THE National Farmers Federation and GrainGrowers Limited are calling on the Federal Government to rule out changes to the Fuel Tax Credits Scheme.
This call comes after the Grattan Institute released a report arguing that the scheme should be cut, saving the budget $4 billion annually.
Titled Fuelling budget repair: How to reform fuel taxes for business, the report claims that only about half of the outlay is justified in economic or social terms.
The report recommended that fuel tax credits should be removed for heavy on-road vehicles, increasing the effective fuel tax rate to 47.7 cents per litre.
It also proposed that fuel used off road should receive a reduced credit of 25.6c/l, increasing the effective fuel tax rate to 22.1c.
Report lead author and Grattan Institute Transport and Cities Program Director Marion Terrill said making changes to the scheme would also help Australia hit its target of net-zero emissions by 2050.
“Cutting fuel tax credits would be a win-win: it would shrink the budget deficit and help Australia hit net-zero carbon emissions by 2050,” Ms Terrill said.
“[C]utting fuel tax credits in the way we recommend would have next-to-no impact on household budgets – we calculate that prices at the supermarket would increase by an average of just 35 cents on a $100 grocery shop.”
NFF president Fiona Simson disagreed with the Grattan Institute’s findings.
She warned that slashing the scheme would be economically disastrous and would send a cost-of-living shockwave down the supply chain.
“Farmers are already battling a cost-of-farming crisis, with fuel, fertiliser and other inputs at historically high levels,” Ms Simson said.
“We’re seeing this reflected in the food price inflation causing pain for families at the supermarket checkout.

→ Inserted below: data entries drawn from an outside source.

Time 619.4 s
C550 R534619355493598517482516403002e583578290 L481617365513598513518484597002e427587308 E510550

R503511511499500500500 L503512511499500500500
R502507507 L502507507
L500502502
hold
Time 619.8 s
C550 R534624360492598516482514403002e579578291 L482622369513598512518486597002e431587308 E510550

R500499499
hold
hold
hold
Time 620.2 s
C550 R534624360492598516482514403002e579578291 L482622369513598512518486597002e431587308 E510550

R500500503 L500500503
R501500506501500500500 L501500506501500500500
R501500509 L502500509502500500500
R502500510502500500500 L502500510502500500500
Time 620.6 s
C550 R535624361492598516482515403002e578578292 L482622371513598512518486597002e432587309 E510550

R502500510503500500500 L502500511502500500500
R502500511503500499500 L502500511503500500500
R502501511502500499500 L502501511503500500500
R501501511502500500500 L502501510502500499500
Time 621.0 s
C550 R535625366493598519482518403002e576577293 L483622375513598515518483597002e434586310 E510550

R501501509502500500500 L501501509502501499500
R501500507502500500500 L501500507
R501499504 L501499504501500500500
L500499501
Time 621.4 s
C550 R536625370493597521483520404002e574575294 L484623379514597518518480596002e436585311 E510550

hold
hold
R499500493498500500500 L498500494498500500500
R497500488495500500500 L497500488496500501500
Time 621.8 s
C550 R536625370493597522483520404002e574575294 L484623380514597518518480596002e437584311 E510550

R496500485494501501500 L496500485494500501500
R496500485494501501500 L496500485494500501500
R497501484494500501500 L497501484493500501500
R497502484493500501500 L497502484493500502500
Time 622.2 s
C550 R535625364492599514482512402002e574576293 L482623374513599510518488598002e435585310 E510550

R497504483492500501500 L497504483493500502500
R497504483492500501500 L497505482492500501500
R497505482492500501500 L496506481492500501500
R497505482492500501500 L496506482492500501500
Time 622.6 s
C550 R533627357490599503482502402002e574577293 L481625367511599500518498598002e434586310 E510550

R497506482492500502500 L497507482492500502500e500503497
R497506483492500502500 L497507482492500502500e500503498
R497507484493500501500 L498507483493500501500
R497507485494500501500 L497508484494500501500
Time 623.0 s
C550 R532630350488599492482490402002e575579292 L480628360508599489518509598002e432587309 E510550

“Levelling billions in new taxes on the supply chain is a recipe for further inflation.”
Proposal lumps tractors in line
Ms Simson said that as a road tax, it made no sense to extend fuel excise to off-road vehicles, as proposed by the Grattan Institute.
“Imposing a road tax on vehicles that don’t use roads just doesn’t stack up.
“Tractors and boats don’t drive on roads, so they shouldn’t pay road tax.”
NFF vice president and Wimmera region grain farmer David Jochinke said the proposal to pay fuel excise for off-road use would cost his business dearly.
“We use around 80,000 litres of diesel each year to plant and harvest crops,” Mr Jochinke said.
“On a typical farm like mine, the proposal that’s been floated would equate to an annual tax of nearly $18,000.
“That’s on top of high prices for fuel, fertiliser and power that have really pinched in recent years.”
GrainGrowers echoes call
GrainGrowers chair Rhys Turton said the call was poorly timed and ill-advised, highlighting a fundamental lack of understanding of the current pressures facing agricultural supply chains.
Mr Turton said the Fuel Tax Credit Scheme helped ensure fuel used on-farm to produce food did not carry an additional heavy financial burden.
“These vehicles are not using our roads, and any cuts would effectively force growers to subsidise road users.
“The system as it currently stands ensures farmers are not disadvantaged in the production of essential goods.”
Mr Turton said the grains industry faces significant cost pressures caused by damaged supply chains, and additional unnecessary costs could not be tolerated.
“Damaged supply chains have already cost the Australian economy $5 billion, with family budgets taking a hit from the resultant skyrocketing food prices.
“Changes to the scheme would deliver higher costs and reduce the ability of farmers to continue to produce high-quality food efficiently.”
“The simplistic solution is flawed as it would actually diminish the ability of farmers to adapt and respond to the challenges of climate change.”
“A cornerstone priority for GrainGrowers is working to help farmers understand their carbon footprint and transition to a lower carbon future.”
Mr Turton said the Grattan Institute’s suggestion that farmers switch to low-emission machinery and technology was not feasible at present.
“GrainGrowers and the broader industry have investigated the work being done on alternate energy options for powering farm machinery, and while we support this innovation, the reality is that a practical solution is some time away.
“We do, however, look forward to working with experts to accelerate the development and uptake of alternative energy options, as they become available.”
Mr Turton said farmers across the country facing skyrocketing inputs prices would be horrified by this simplistic and ill-informed call for cuts to the fuel tax credits.
“The government must take into account the impact on primary industry and dismiss the call,” Mr Turton said.